The connections between Musashi and Hosokawa Tadatoshi went all the way back to the swordsman’s duel with Sasaki Kojirō on Ganryū Island. Tadatoshi, at that time, was still the master of Moji castle, a few miles northeast of Kokura. In the redistribution of fiefs in the wake of the Battle of Sekigahara, the Kuroda had been promoted to the fief of Fukuoka, and Tadatoshi's father, Tadaoki, had been promoted to their former fief of Nakatsu. Tadaoki, however, had not moved his headquarters to Nakatsu castle, but instead taken up residence in Kokura castle and bestowed Moji castle on his son.
It is quite likely that Tadatoshi was actively involved in the organization of the contest. Tadatoshi, who was in his late twenties at the time of the duel, is reputed to have been an avid practitioner of the martial arts. Moreover, given that, according to the Bukōden, Kojirō was one of the Hosokawa clan's fencing instructors, Tadatoshi naturally would have had a keen interest in its outcome. Indeed, he may well have practiced the art of fencing under Kojirō. If this is true, it seems all the more remarkable that Tadatoshi took such a neutral stance.
At the same time, the Bushū denraiki claims that Tadatoshi knew Musashi well. It also claims that the event was witnessed by Tadatoshi himself. The Bukōden, by contrast, only makes mention of what are referred to as Lord Tadaoki’s kenshi, or “inspectors.” No mention is made of Tadatoshi. It even mentions that some sources claim that Musashi was chased off the island by Hosokawa retainers who were riled by the outcome of the bout. Though these may have been Kojirō's deshi, it seems unlikely since, according to its author, Toyoda Masanaga, Tadaoki had strictly forbidden anyone to observe or participate in the duel.

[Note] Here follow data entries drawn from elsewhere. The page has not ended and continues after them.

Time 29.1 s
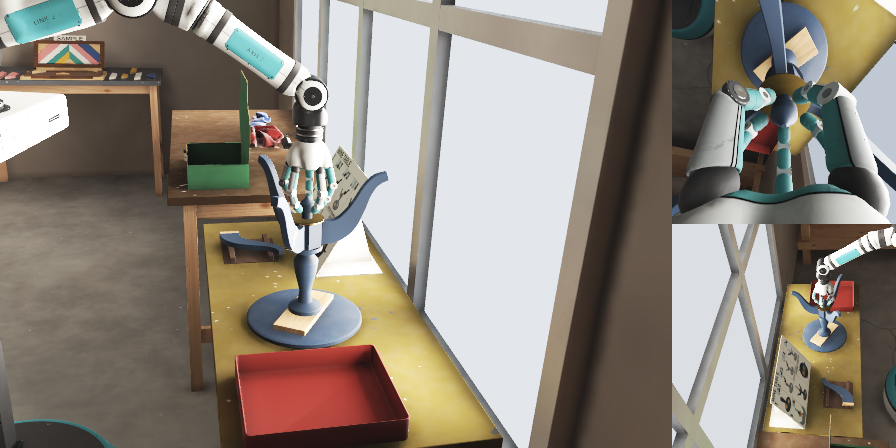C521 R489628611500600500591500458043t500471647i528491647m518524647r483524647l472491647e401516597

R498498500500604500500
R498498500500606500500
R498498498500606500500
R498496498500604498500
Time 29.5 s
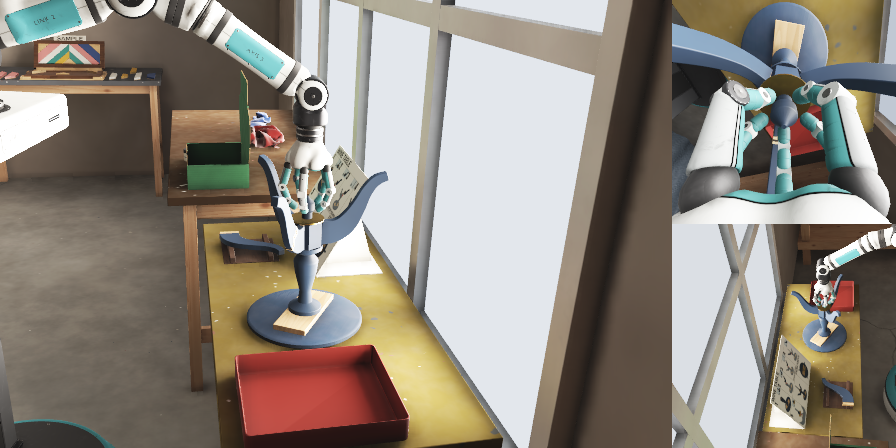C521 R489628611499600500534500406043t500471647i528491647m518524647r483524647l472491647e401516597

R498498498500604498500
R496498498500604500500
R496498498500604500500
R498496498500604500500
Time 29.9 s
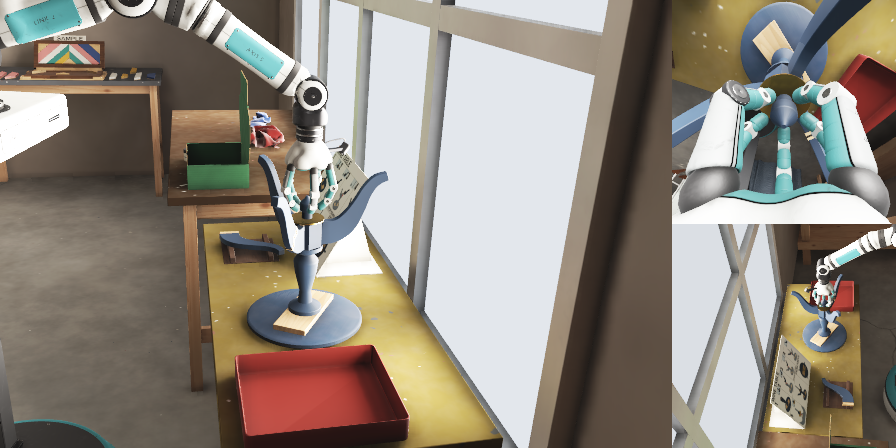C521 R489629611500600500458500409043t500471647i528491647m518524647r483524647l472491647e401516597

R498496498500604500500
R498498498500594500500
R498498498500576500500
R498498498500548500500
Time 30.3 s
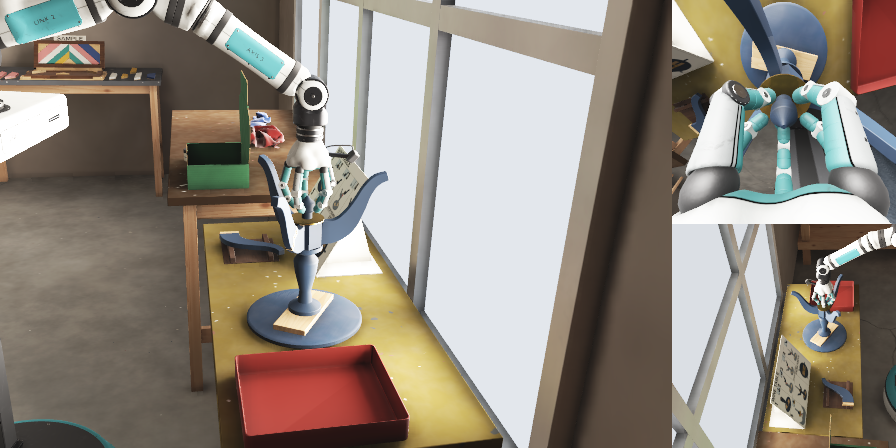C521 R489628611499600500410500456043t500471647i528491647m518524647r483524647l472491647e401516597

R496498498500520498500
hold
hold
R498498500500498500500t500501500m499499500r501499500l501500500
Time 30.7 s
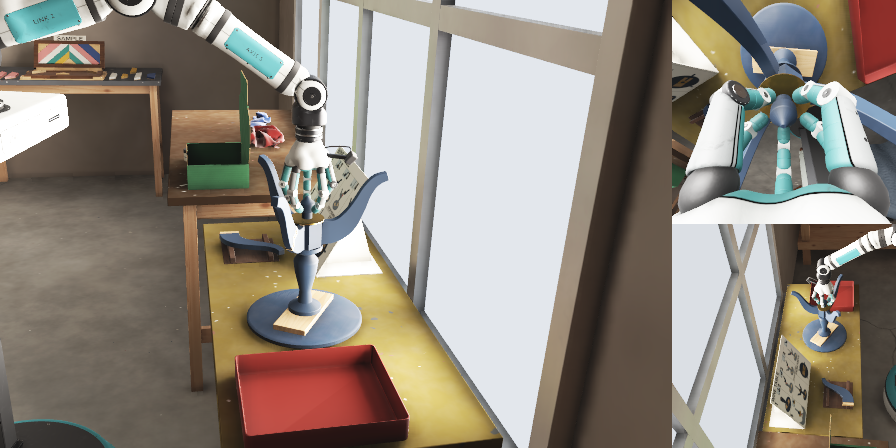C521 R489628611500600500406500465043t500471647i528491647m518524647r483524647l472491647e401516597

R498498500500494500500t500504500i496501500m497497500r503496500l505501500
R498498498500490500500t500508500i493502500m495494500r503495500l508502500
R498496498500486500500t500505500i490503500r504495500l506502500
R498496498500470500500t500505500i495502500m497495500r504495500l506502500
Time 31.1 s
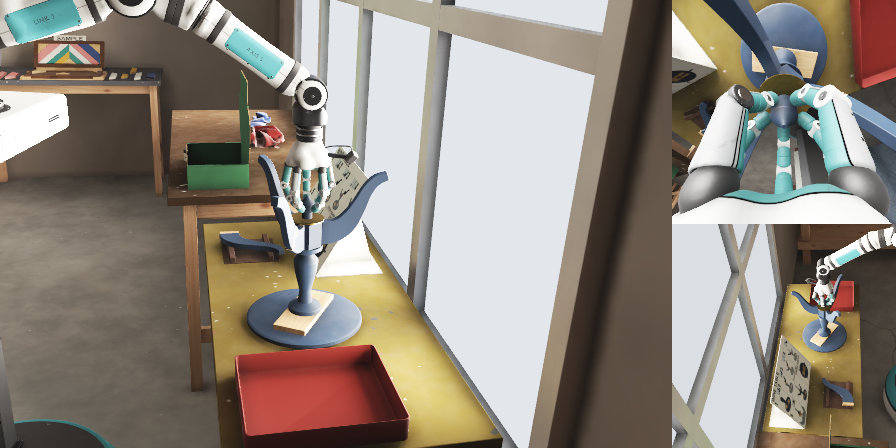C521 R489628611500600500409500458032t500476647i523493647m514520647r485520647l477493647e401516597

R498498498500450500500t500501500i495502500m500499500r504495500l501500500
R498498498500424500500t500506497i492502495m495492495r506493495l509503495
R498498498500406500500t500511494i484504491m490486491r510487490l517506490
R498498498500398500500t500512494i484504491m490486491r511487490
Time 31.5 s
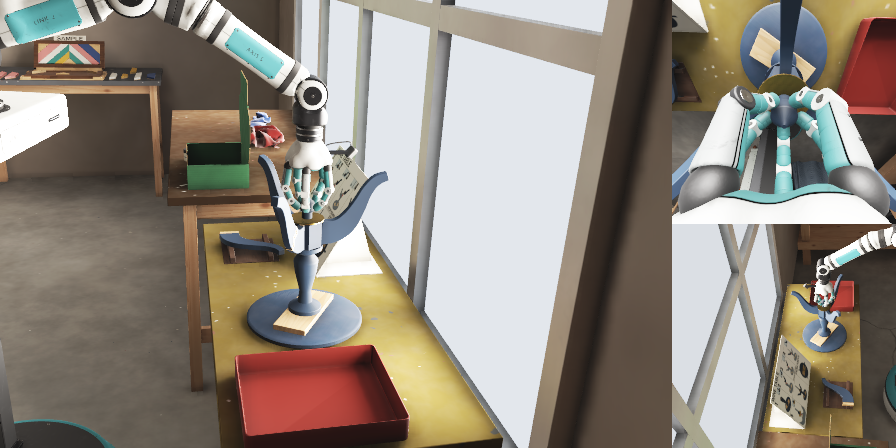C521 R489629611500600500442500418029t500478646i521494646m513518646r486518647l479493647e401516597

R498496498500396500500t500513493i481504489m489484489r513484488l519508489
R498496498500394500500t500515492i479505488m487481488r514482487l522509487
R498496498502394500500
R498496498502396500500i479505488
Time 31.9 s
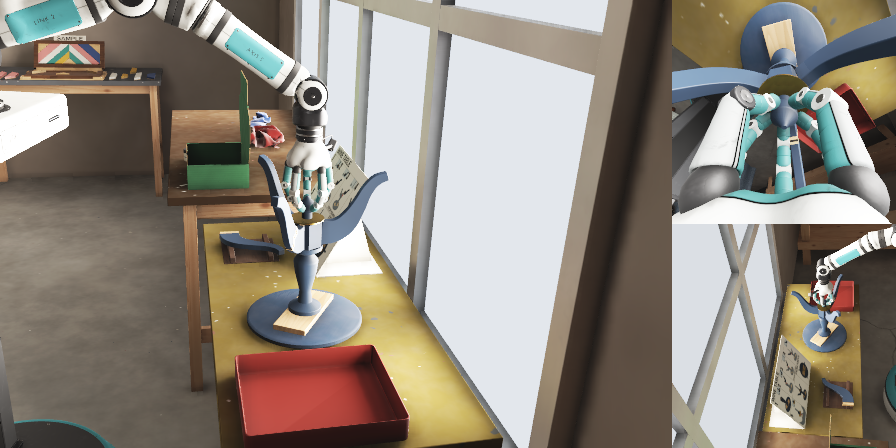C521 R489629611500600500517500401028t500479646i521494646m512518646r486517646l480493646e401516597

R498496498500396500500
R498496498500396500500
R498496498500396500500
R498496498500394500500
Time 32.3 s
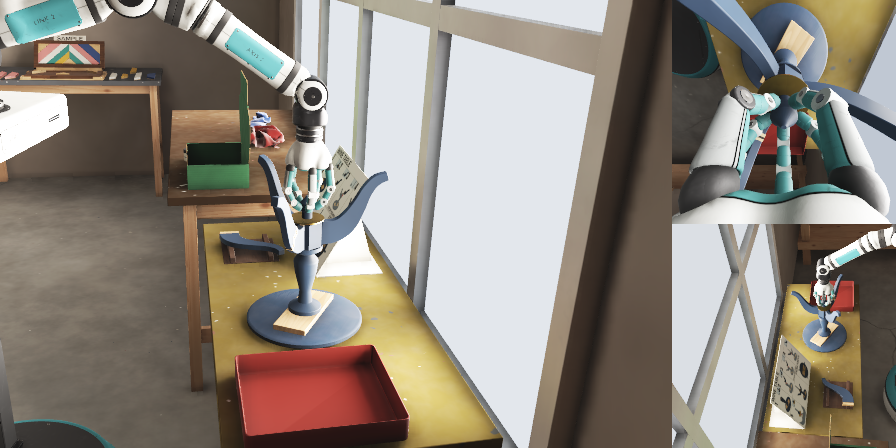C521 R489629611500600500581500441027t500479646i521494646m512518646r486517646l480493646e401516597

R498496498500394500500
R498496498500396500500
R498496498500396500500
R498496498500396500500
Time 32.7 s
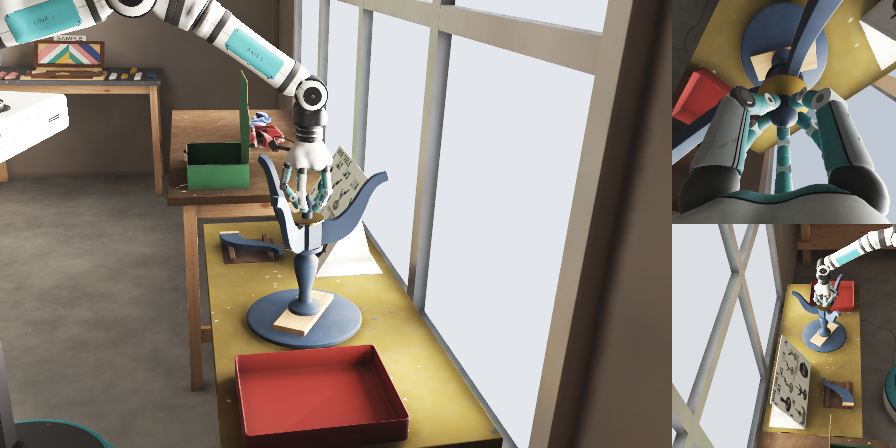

Be this as it may, as quoted above, it was undoubtedly the Hosokawa's “elegant pursuits of heihō” that made Musashi decide in old age to take up Tadatoshi’s offer to come and stay in Kumamoto. Written by a retainer of one of Tadatoshi’s close vassals, the Bukōden describes the delicate negotiations that preceded Musashi’s move to Kumamoto, which was conducted through Tadatoshi’s head of pages, Sakaszaki Naizan, as well as Iwama Rokubei, the keeper of Kumamoto castle. The latter had been a former retainer of Ogasawara Tadazane, who had entered Tadatoshi’s service when he accompanied Tadazane’s second daughter to Kumamoto when she married Tadatoshi.
Like Musashi, Hosokawa Tadatoshi was by now also advanced in years, and he had come a long way since he had witnessed the duel between Musashi and Sasaki Kojirō on Ganryū Island. As the third son of Hosokawa Tadaoki he had been bound to remain lord of Moji castle, a minor figure in the larger feudal scheme of things. But when his eldest brother was disinherited, it was Tadatoshi, and not his second eldest brother (who had joined Toyotomi Hideyori at Osaka out of resentment), who was chosen to succeed his father in 1620 and become master of Kokura castle and the clan’s fiefdom in Buzen.
Unprepared though he was, Tadatoshi acquitted himself well—so well that in 1632 he was promoted to the Kumamoto fiefdom, a vast estate of more than five-hundred-thousand koku in the neighboring province of Higo. This meant that the Kokura fiefdom was free to be bestowed on someone else, and it so happened that the Bakufu chose Ogasawara Tadazane to be the new lord of the Kokura fiefdom. It had been Tadatoshi’s promotion to the Kumamoto fief, then, that enabled the promotion of Ogasawara Tadazane to the fief in Kokura, and thereby Musashi’s (and his son’s) final move to Kyushu.